Crédit Agricole SA (-3.07% at 18.17 euros) finds itself second to last on the CAC 40 index, following the banking group's release of a virtually flat group share net income (RNPG), down just 0.2% to 7.07 billion euros for 2025. This report notably reveals a 6.6% increase in risk cost to 1.97 billion euros, as well as a 0.9-point deterioration in its cost-to-income ratio to 55.7%, with operating expenses rising faster than net banking income.

In the fourth quarter alone, Crédit Agricole saw its RNPG shrink by 39.3% to 1.02 billion euros, impacted by the initial consolidation effect of Banco BPM, along with a 3.6-point deterioration in its cost-to-income ratio to 58.9%.
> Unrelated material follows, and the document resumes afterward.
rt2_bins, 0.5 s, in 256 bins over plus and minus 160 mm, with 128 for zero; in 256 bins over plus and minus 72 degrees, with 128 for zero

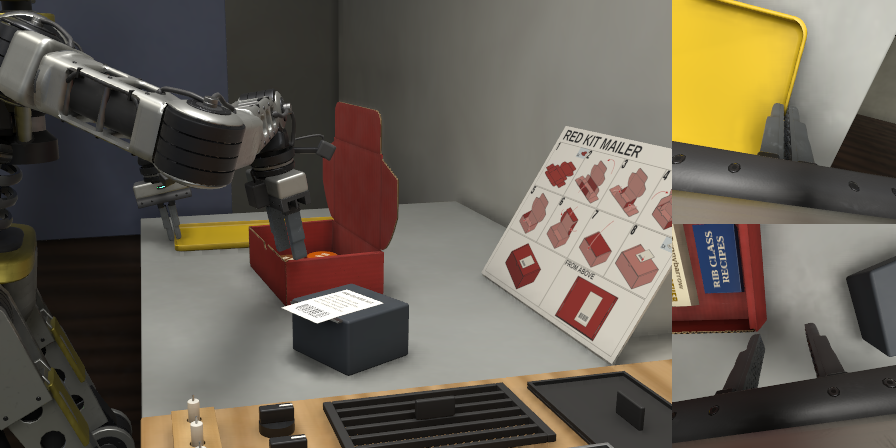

Quarterly net banking income slipped by 1.8 points to 6.97 billion euros, even though the group claims "high-level quarterly revenues driven by strong performance across all business lines and marked by a rebound in retail banking in France."

Reacting to the release, Jefferies highlights the strength of the CIB, which "led to a record fourth quarter, offsetting weakness at LCL and consumer finance, both affected by higher risk costs."

"Fourth-quarter results turned out weaker than expected, with reported pre-tax profit missing consensus by 11%," Jefferies points out, while noting profitability "remains solid with a pro-forma RoTE for 2025 already at 13.9%."